Когда до предполагаемой отправки оставалось около пяти дней, Владимир созвал ополчение для проверки — осмотрел вооружение, провел учебные бои тупым оружием и остался сильно недоволен своим войском, в результате чего всё оставшееся время ополченцы тренировались под руководством дружинников. Однако меня это не касалось — на смотре я показал хорошую стрельбу из лука, в результате чего княжич забрал меня из христианского отряда и временно включил лучником в состав дружины, впрочем так он поступил со всеми стрелками-ополченцами, кто сумел показать результаты выше среднего. Из христиан в этот отряд попали ещё мой старый знакомый охотник Козьма и Матвей — опытный мужик лет тридцати, который ходил гребцом-охранником с купеческими лодочными караванами.
Двадцатого июня сборное воинство полян, насчитывавшее по моим наблюдениям около пяти тысяч воинов, стало переправляться через Днепр. Левый берег реки в этом месте принадлежал северянам — нашим союзникам в этой войне, поэтому проблем с переправой никаких не было, и груженые лодки с утра курсировали между берегами, перевозя воинов и грузы. Моя очередь усаживаться в лодку настала после полудня, и я, поцеловав на прощание Анечку, едва сдерживающую рыдания, накинул на плечи мешок с провизией, взял в руки оружие и, спустившись с берега на причал, сел за весла в большой долбленой лодке — здесь праздных пассажиров не было, гребли все.

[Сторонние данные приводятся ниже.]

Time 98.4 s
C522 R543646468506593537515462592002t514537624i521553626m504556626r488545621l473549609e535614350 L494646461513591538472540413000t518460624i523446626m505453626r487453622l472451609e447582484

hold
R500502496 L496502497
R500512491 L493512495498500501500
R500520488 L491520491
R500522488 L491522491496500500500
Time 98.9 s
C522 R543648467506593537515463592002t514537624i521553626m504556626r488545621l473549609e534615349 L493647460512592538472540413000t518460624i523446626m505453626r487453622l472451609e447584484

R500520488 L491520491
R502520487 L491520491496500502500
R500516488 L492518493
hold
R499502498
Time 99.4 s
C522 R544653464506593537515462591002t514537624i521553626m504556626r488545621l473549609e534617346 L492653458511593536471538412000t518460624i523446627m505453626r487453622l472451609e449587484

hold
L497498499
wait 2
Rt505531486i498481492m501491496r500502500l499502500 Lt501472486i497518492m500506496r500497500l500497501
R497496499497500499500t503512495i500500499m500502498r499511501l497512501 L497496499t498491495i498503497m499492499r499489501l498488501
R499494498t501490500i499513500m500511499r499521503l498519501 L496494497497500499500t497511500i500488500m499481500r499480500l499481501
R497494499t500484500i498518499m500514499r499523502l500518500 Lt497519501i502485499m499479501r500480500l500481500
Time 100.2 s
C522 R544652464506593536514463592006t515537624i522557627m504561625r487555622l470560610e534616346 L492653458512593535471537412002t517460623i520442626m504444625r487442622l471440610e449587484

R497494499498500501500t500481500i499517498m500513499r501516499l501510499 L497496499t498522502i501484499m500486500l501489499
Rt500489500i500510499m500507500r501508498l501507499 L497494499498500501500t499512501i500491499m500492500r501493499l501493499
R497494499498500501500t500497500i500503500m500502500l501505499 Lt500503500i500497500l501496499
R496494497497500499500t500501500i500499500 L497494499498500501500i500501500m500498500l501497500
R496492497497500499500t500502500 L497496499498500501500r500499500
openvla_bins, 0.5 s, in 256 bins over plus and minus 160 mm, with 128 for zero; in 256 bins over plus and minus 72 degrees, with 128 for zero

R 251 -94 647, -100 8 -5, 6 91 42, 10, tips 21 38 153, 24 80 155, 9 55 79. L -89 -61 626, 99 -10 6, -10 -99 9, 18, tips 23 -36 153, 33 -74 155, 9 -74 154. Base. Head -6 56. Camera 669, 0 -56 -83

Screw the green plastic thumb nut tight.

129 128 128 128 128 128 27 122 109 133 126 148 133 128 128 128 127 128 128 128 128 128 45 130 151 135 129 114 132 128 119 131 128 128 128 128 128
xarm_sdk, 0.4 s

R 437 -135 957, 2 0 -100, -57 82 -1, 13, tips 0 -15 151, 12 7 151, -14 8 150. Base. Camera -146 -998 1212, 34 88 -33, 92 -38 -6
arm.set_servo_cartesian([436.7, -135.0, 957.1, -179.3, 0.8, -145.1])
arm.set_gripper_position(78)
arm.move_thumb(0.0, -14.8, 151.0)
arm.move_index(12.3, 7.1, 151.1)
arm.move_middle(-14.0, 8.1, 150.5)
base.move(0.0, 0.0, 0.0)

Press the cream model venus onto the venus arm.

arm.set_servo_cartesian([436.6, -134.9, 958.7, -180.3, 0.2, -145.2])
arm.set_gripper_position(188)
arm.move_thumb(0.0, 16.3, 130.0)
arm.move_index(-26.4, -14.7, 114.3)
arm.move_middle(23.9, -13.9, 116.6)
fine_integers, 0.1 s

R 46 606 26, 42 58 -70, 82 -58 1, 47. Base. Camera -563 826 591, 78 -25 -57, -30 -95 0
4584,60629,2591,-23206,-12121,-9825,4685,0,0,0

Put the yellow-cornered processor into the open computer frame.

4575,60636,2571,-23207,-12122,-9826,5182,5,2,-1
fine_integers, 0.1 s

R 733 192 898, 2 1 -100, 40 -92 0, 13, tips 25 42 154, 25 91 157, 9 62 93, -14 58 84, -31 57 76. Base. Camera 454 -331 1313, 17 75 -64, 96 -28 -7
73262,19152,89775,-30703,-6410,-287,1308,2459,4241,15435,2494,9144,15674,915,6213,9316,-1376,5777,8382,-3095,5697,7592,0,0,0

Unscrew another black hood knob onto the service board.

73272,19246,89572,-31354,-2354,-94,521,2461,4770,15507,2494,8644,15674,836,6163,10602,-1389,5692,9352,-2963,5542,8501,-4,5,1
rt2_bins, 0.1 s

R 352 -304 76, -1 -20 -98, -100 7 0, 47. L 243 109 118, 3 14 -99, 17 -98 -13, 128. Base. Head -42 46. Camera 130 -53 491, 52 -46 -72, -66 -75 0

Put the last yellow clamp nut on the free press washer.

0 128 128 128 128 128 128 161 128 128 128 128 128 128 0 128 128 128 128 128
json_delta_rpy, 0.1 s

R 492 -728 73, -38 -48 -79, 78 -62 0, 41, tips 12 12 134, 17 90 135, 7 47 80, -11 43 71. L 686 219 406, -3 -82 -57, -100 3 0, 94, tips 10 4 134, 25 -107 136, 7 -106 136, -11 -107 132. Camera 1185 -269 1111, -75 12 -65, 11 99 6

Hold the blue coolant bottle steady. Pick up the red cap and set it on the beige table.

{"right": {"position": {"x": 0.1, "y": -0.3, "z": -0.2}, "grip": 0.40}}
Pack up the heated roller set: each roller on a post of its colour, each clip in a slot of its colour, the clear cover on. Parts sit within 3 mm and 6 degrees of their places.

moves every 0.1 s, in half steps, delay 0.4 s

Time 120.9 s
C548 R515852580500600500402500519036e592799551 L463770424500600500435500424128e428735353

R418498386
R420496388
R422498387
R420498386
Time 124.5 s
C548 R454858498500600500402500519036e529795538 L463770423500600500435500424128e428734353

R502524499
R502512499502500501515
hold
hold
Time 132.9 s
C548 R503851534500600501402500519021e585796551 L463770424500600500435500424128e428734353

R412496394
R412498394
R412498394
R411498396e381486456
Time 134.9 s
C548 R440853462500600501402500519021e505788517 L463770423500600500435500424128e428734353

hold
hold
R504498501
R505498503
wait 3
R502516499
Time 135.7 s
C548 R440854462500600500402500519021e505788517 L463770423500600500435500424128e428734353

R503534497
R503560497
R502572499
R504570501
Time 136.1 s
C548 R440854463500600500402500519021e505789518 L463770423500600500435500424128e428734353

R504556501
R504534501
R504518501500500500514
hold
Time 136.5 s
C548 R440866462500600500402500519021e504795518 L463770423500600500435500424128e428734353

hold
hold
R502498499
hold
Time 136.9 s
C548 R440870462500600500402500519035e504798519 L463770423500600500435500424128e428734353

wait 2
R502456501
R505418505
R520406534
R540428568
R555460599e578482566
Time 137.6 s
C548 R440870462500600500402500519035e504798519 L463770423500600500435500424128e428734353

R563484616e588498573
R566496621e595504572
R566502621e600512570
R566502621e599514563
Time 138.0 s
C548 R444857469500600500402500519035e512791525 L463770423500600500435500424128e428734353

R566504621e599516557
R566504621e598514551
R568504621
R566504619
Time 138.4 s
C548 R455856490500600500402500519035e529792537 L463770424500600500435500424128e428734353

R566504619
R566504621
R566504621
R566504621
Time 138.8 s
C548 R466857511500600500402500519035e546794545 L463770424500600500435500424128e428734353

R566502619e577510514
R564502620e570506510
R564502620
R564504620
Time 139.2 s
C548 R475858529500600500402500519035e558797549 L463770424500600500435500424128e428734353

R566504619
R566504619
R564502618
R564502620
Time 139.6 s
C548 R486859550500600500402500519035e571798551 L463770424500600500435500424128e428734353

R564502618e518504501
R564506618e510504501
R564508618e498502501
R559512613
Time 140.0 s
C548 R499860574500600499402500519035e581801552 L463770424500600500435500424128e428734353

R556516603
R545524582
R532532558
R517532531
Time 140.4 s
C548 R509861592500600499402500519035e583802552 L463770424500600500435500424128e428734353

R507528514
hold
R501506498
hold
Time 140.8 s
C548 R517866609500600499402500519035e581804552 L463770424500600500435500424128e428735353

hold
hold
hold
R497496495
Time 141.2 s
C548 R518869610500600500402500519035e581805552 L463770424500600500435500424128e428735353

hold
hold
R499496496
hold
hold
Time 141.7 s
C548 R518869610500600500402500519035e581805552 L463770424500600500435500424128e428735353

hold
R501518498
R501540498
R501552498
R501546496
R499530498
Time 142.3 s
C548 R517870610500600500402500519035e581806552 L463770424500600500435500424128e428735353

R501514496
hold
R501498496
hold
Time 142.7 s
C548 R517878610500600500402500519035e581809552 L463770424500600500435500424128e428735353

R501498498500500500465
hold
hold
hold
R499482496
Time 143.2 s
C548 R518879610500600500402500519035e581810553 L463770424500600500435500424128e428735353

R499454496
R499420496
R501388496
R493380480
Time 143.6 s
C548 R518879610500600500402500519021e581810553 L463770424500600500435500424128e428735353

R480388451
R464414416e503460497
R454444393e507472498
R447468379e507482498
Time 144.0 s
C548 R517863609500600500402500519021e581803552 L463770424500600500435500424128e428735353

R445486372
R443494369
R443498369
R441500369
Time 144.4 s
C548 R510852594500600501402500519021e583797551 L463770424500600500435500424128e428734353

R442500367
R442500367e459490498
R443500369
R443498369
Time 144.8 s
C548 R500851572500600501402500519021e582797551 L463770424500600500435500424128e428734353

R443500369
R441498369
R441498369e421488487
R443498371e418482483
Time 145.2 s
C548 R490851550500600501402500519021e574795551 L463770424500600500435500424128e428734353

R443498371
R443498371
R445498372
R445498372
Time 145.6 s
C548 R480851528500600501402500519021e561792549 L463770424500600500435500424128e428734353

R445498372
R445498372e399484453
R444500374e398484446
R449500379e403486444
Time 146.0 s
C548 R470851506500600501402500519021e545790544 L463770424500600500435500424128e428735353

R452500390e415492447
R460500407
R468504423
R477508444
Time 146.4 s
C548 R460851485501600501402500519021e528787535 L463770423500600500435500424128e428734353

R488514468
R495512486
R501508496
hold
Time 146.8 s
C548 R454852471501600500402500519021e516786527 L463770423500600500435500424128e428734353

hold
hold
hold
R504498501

Переправившись на другой берег, я проследовал вслед за десятником Зораном, которого Владимир назначил командиром лучников. Зоран показал место на заливном лугу, где мы должны располагаться, и я в окружении своих новых сослуживцев лег на землю, подложив руки за голову. Для меня было совершенно очевидно, что сегодня наше войско никуда не пойдет, да и завтра, наверное, тоже. В условиях царившей здесь полуанархии вообще было удивительно, что мы хоть через реку переправились. В войске полян было более двух десятков князей и княжичей со своими дружинами и ополчениями, вследствие чего для каждого мало-мальски важного решения им приходилось собираться и договариваться, а в местных реалиях каждое такое собрание — довольно длительное мероприятие с долгими разговорами и приемом пищи. Глядя на всё это, начинали возникать вполне здоровые опасения по поводу успеха нашей кампании. Кроме того, лошадей переправляли на плотах и у меня были большие сомнения, что за один день успеют завершить эту переправу. Так оно и вышло — весь следующий день мы оставались на месте, медленно поглощая запасы провизии. Я за это время успел неплохо сойтись с Матвеем, который, как более старший и опытный воин, взял на себя покровительство за двумя юными пареньками — мной и Козьмой. Тридцатилетнему наёмнику льстил наш интерес, и он практически весь день рассказывал нам военные истории, которые мне были на самом деле очень познавательны. К тридцати годам он успел поучаствовать в трех походах и, как можно было понять с его слов, в управлении войсками всегда царил бардак и анархия. Сам он таких оценок, конечно не давал, ведь для местных жителей всё это было в порядке вещей.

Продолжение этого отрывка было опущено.